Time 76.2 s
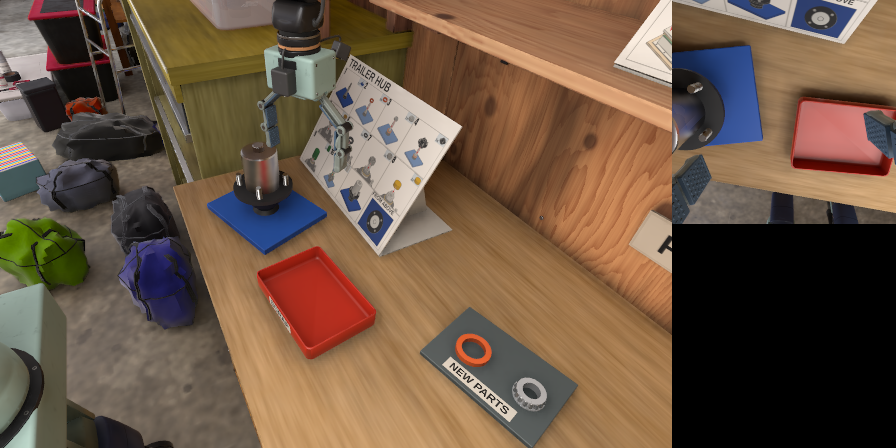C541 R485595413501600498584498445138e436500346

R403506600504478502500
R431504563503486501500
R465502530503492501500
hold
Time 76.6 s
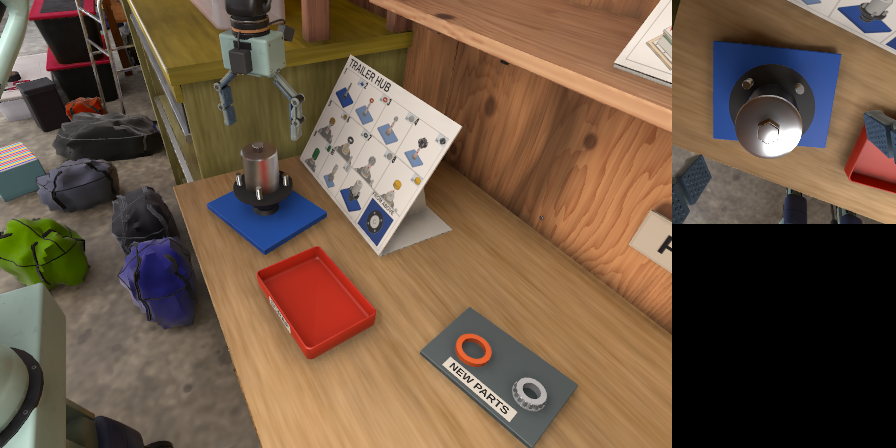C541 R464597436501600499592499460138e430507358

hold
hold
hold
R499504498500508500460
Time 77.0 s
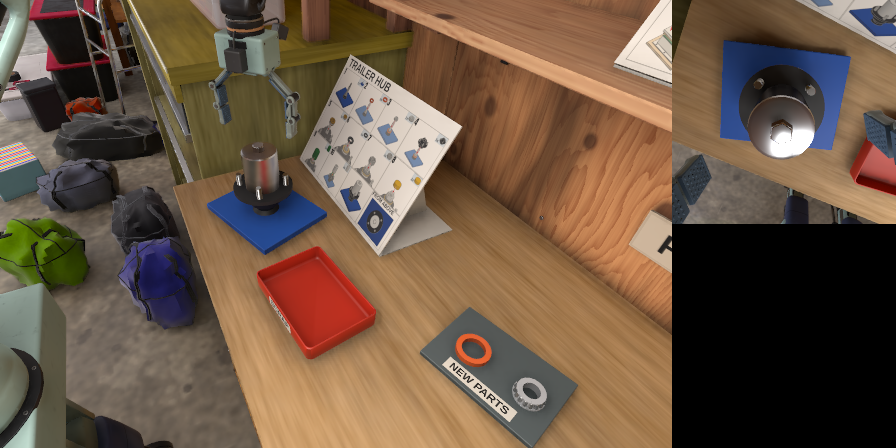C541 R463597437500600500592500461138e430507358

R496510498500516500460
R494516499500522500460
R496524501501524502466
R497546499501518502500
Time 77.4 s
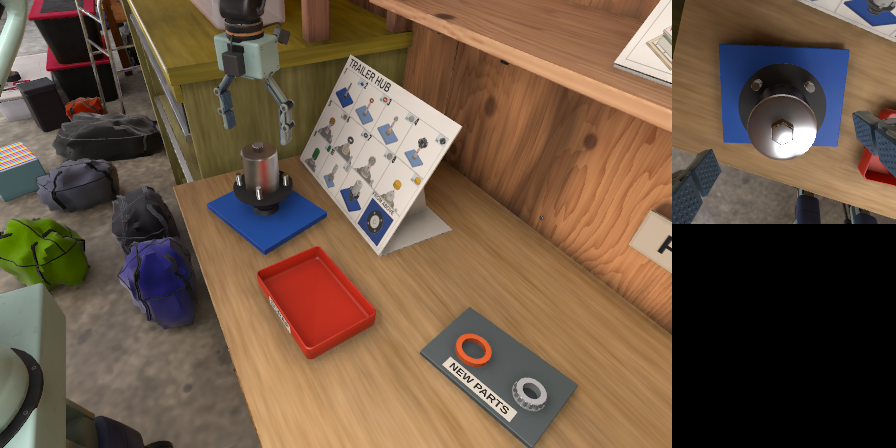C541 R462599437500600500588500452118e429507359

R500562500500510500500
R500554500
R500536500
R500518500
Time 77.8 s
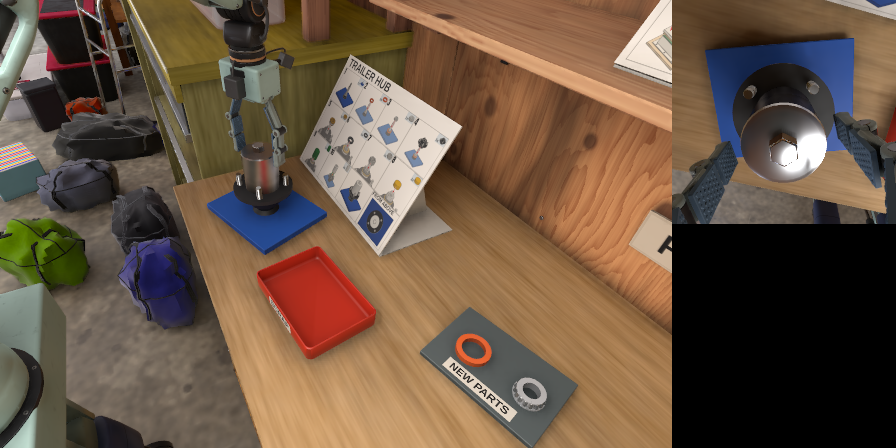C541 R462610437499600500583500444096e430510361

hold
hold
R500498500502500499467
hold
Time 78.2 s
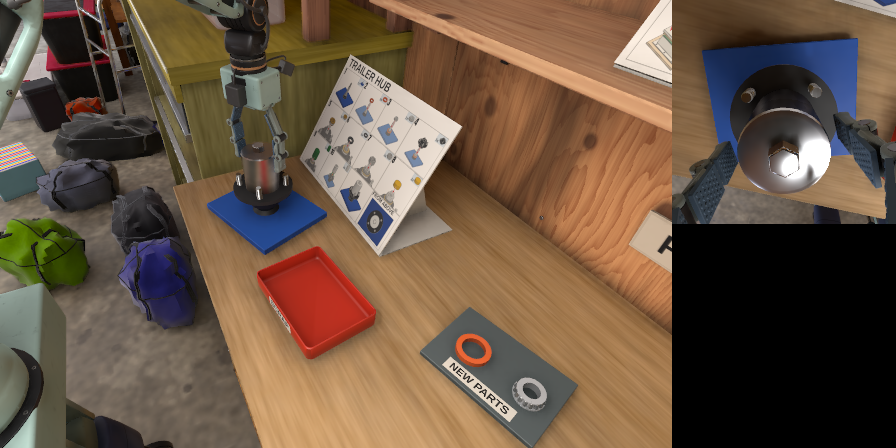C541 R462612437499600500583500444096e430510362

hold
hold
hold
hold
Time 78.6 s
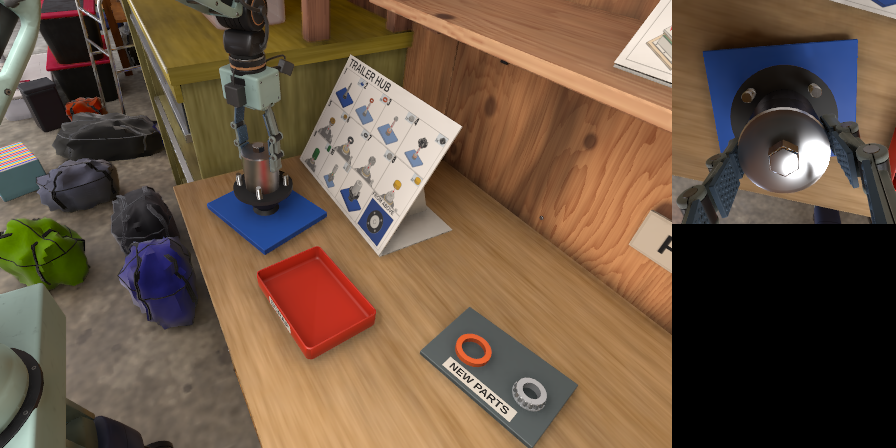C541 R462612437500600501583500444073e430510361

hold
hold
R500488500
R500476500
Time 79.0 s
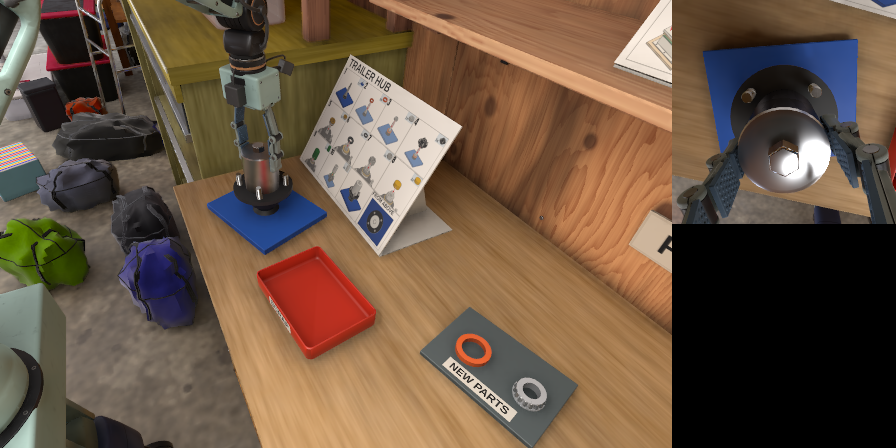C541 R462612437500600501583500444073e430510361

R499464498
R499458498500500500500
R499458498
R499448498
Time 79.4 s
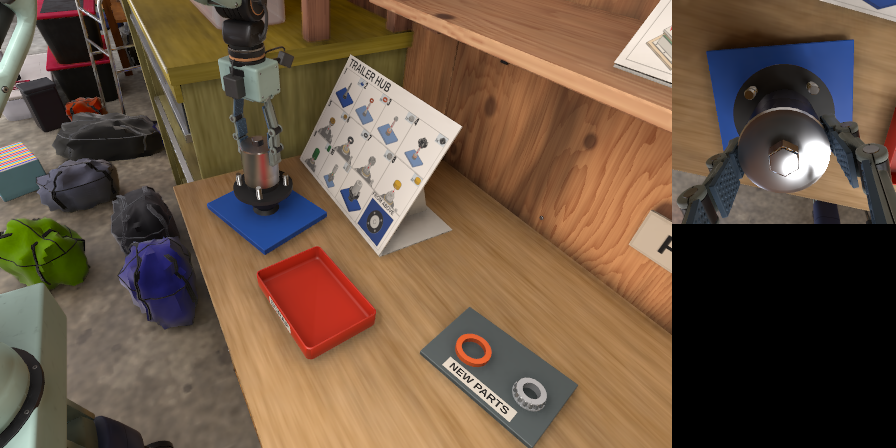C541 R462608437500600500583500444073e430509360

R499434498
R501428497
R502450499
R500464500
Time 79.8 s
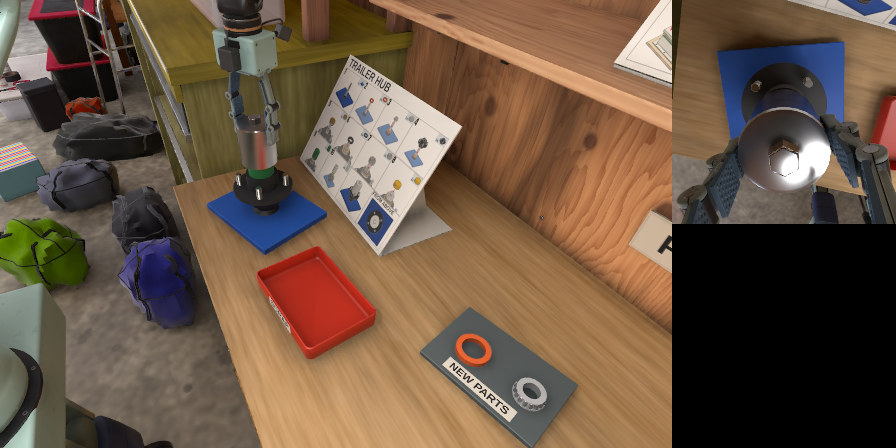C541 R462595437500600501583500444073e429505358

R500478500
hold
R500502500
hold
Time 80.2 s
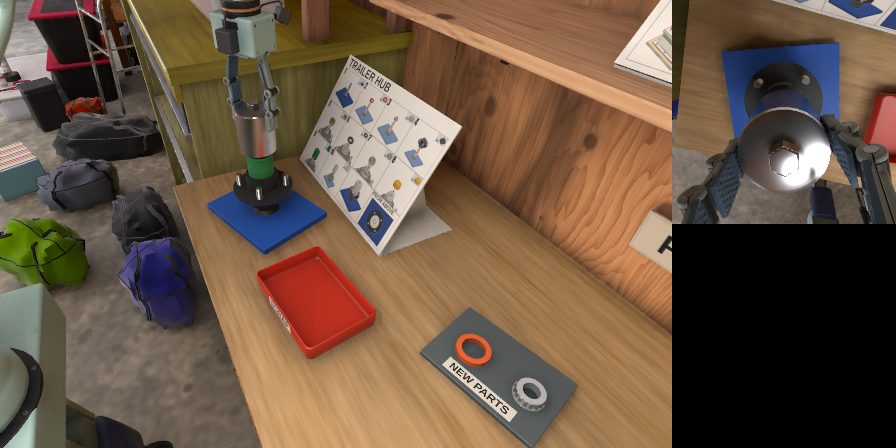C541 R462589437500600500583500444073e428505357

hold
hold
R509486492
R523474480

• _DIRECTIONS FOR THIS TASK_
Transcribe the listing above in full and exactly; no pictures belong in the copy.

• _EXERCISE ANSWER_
Time 76.2 s
C541 R485595413501600498584498445138e436500346

R403506600504478502500
R431504563503486501500
R465502530503492501500
hold
Time 76.6 s
C541 R464597436501600499592499460138e430507358

hold
hold
hold
R499504498500508500460
Time 77.0 s
C541 R463597437500600500592500461138e430507358

R496510498500516500460
R494516499500522500460
R496524501501524502466
R497546499501518502500
Time 77.4 s
C541 R462599437500600500588500452118e429507359

R500562500500510500500
R500554500
R500536500
R500518500
Time 77.8 s
C541 R462610437499600500583500444096e430510361

hold
hold
R500498500502500499467
hold
Time 78.2 s
C541 R462612437499600500583500444096e430510362

hold
hold
hold
hold
Time 78.6 s
C541 R462612437500600501583500444073e430510361

hold
hold
R500488500
R500476500
Time 79.0 s
C541 R462612437500600501583500444073e430510361

R499464498
R499458498500500500500
R499458498
R499448498
Time 79.4 s
C541 R462608437500600500583500444073e430509360

R499434498
R501428497
R502450499
R500464500
Time 79.8 s
C541 R462595437500600501583500444073e429505358

R500478500
hold
R500502500
hold
Time 80.2 s
C541 R462589437500600500583500444073e428505357

hold
hold
R509486492
R523474480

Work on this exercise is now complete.